Department of Chemistry and Biochemistry, The University of Texas at Austin, Austin, Texas 78712, United States.
J Am Chem Soc. 2012 Sep 26;134(38):15624-7. doi: 10.1021/ja3032086. Epub 2012 Sep 14.

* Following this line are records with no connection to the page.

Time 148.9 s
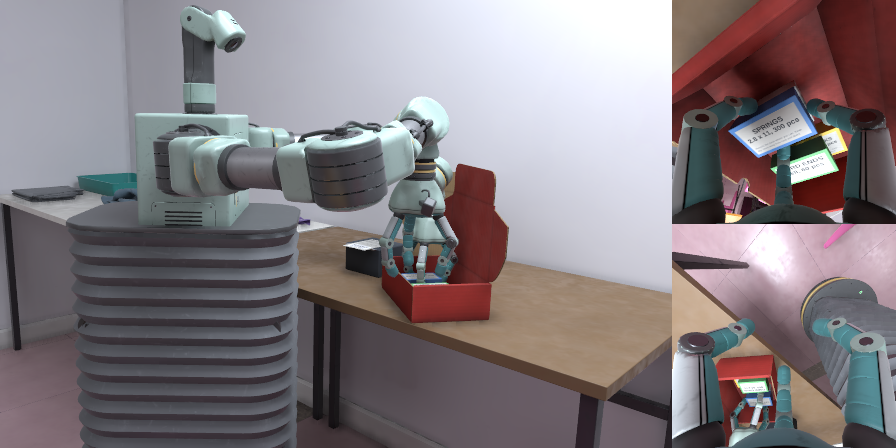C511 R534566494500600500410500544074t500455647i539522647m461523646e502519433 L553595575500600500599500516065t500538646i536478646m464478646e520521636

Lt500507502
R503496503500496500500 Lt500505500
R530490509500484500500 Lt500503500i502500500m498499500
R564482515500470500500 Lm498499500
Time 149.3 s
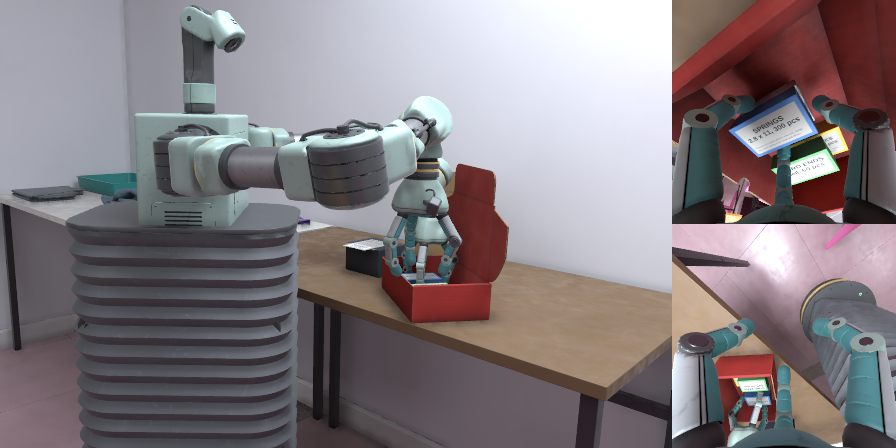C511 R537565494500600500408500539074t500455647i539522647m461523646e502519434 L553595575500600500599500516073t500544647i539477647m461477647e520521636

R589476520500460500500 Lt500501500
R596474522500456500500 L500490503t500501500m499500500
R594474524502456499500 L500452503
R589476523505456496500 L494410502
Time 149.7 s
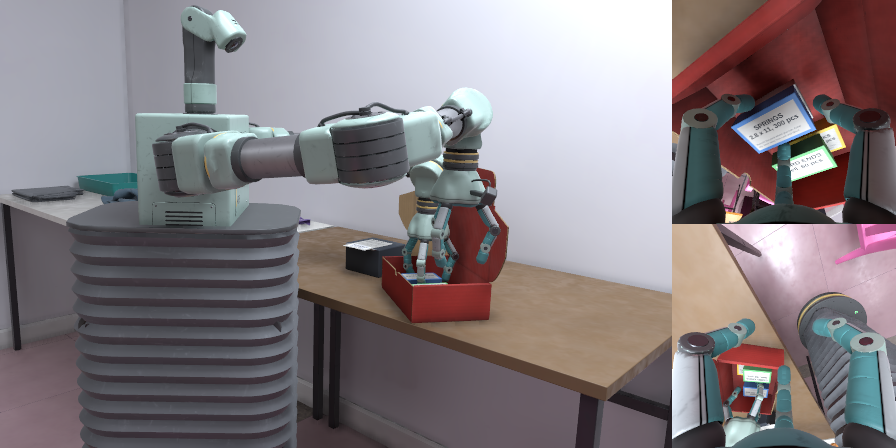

Tyrosine deprotonation in peptides yields preferential electron detachment upon NETD or UVPD, resulting in prominent N-Cα bond cleavage N-terminal to the tyrosine residue. UVPD of iodo-tyrosine-modified peptides was used to generate localized radicals on neutral tyrosine side chains by homolytic cleavage of the C-I bond. Subsequent collisional activation of the radical species yielded the same preferential cleavage of the adjacent N-terminal N-Cα bond. LC-MS/MS analysis of a tryptic digest of BSA demonstrated that these cleavages are regularly observed for peptides when using high-pH mobile phases.
在 NETD 或 UVPD 过程中,肽中的酪氨酸去质子化会优先导致电子脱离,从而在酪氨酸残基的 N 端优先发生 N-Cα 键断裂。通过 C-I 键的均裂,对碘代酪氨酸修饰的肽进行 UVPD 可在中性酪氨酸侧链上生成局部自由基。随后,自由基的碰撞激活导致相邻 N 端 N-Cα 键的优先断裂。BSA 胰蛋白酶消化物的 LC-MS/MS 分析表明,在使用高 pH 流动相时,这些肽中的这些断裂经常被观察到。